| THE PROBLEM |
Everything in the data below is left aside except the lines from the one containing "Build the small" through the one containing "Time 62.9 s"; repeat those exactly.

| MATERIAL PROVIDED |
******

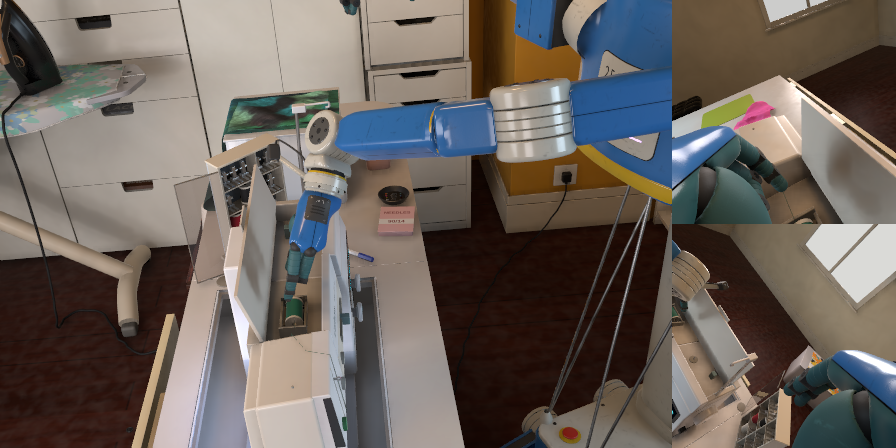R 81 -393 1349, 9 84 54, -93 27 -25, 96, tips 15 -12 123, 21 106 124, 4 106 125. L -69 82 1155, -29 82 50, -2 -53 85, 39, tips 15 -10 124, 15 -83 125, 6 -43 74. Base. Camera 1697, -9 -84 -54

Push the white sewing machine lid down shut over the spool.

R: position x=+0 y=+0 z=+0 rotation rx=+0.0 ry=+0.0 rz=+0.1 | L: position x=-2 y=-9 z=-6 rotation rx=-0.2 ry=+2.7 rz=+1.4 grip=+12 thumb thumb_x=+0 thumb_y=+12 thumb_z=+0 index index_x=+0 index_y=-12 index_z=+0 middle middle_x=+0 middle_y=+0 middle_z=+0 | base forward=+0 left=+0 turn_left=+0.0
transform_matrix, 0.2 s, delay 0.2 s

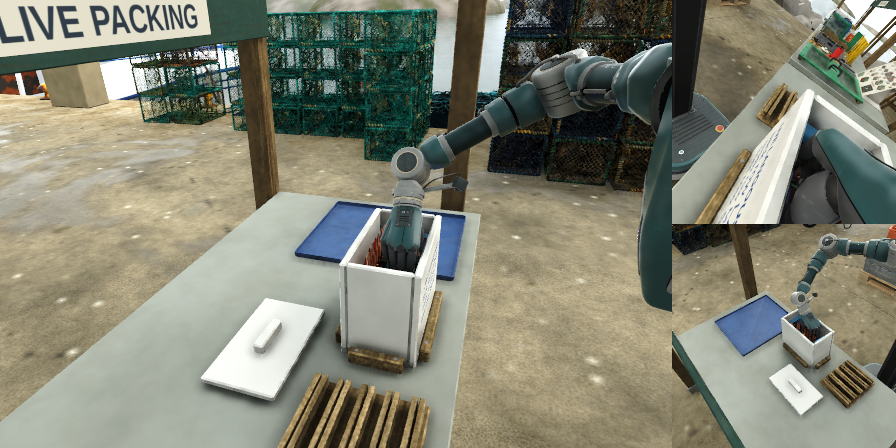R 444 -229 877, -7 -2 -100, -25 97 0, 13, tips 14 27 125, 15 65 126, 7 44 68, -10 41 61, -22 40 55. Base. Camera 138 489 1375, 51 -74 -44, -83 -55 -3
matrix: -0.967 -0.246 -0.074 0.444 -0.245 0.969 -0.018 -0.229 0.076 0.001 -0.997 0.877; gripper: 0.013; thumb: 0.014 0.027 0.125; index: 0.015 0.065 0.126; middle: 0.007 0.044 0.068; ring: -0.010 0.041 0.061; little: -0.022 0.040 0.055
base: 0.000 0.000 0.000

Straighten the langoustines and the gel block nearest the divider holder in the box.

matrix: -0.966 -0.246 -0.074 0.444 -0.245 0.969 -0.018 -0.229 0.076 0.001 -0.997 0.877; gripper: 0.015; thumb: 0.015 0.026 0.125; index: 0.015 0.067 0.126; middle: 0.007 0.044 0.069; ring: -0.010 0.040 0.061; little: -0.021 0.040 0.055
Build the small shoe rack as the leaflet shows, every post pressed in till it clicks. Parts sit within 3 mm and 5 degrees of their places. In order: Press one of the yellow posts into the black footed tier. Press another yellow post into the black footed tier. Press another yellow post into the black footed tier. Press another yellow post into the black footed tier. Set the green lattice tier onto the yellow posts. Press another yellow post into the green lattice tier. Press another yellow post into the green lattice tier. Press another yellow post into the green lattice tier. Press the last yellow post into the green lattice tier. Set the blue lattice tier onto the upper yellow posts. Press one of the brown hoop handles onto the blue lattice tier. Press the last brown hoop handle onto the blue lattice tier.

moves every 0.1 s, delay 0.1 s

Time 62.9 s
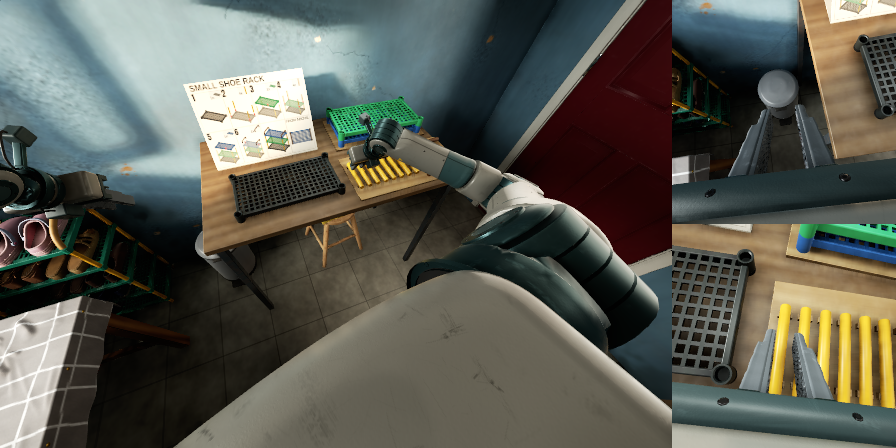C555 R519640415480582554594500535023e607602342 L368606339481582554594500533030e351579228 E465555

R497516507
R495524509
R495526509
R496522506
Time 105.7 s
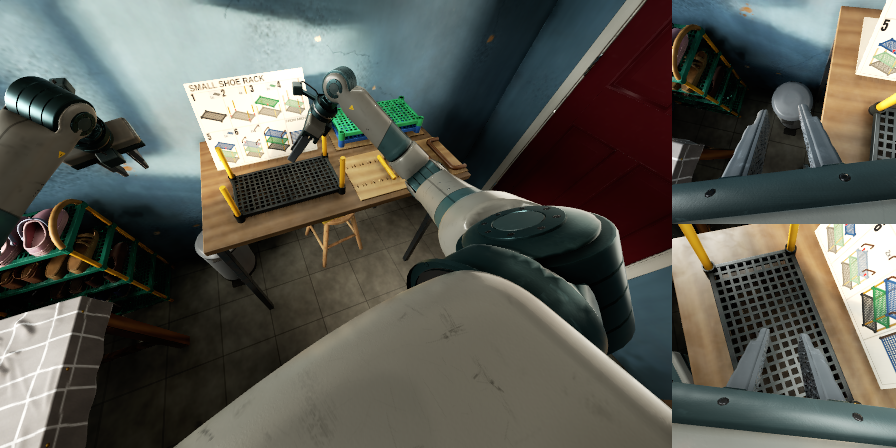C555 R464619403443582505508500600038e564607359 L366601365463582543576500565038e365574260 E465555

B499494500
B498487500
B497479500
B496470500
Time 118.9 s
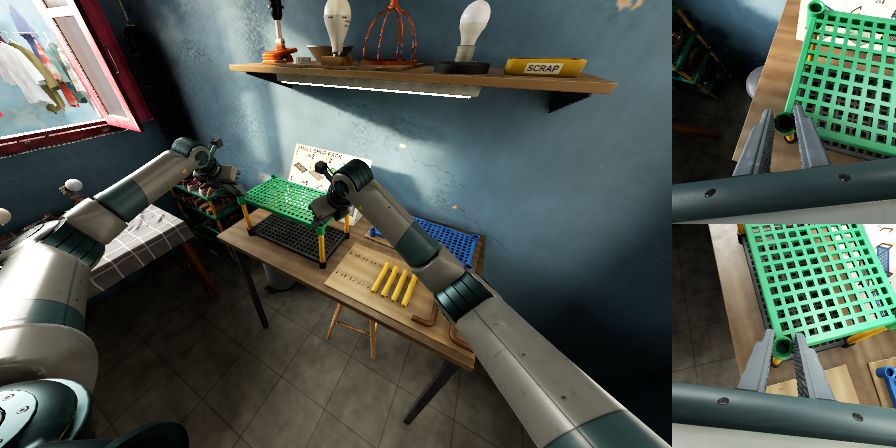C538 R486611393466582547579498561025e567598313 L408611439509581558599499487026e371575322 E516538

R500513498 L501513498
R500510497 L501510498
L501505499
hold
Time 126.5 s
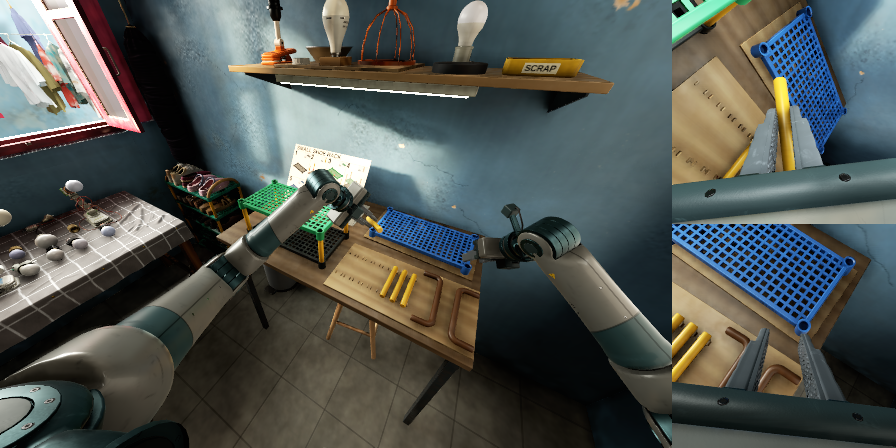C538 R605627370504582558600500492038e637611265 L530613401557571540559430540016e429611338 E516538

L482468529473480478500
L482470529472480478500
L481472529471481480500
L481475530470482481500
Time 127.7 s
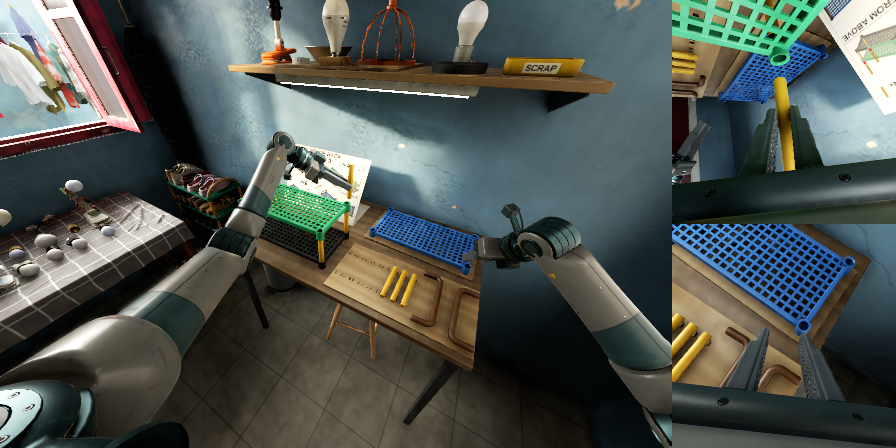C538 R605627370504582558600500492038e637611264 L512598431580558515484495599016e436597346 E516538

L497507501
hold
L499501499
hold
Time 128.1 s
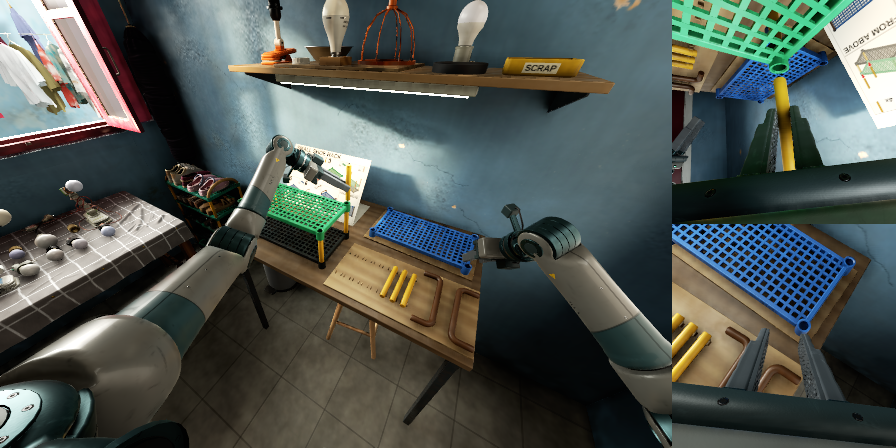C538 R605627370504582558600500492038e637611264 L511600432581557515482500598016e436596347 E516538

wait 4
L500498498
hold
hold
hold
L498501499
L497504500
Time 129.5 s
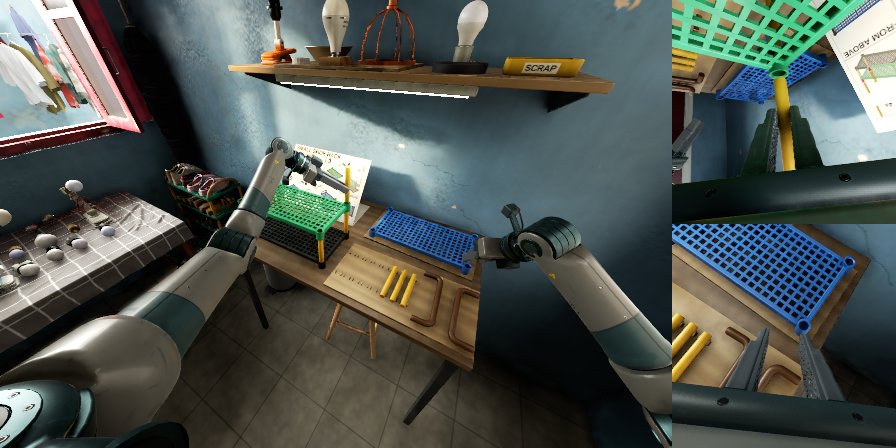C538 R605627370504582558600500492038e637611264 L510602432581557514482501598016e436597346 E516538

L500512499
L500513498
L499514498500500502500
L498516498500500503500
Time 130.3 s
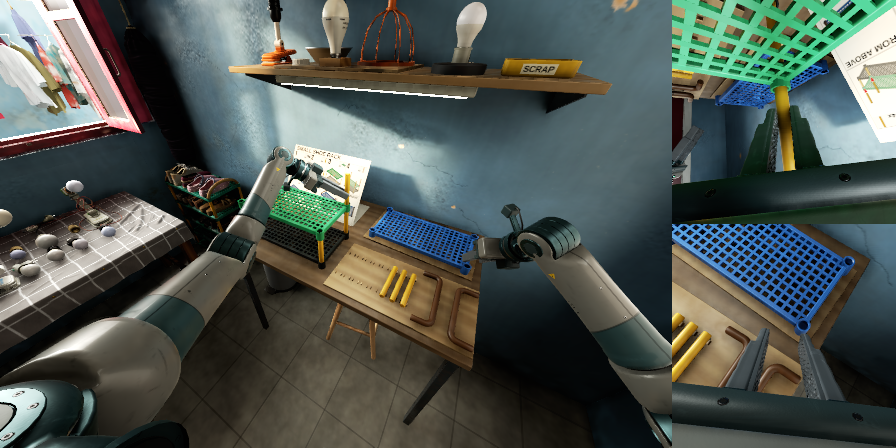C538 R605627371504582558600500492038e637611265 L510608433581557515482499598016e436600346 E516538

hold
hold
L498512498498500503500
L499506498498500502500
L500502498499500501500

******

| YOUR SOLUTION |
Build the small shoe rack as the leaflet shows, every post pressed in till it clicks. Parts sit within 3 mm and 5 degrees of their places. In order: Press one of the yellow posts into the black footed tier. Press another yellow post into the black footed tier. Press another yellow post into the black footed tier. Press another yellow post into the black footed tier. Set the green lattice tier onto the yellow posts. Press another yellow post into the green lattice tier. Press another yellow post into the green lattice tier. Press another yellow post into the green lattice tier. Press the last yellow post into the green lattice tier. Set the blue lattice tier onto the upper yellow posts. Press one of the brown hoop handles onto the blue lattice tier. Press the last brown hoop handle onto the blue lattice tier.

moves every 0.1 s, delay 0.1 s

Time 62.9 s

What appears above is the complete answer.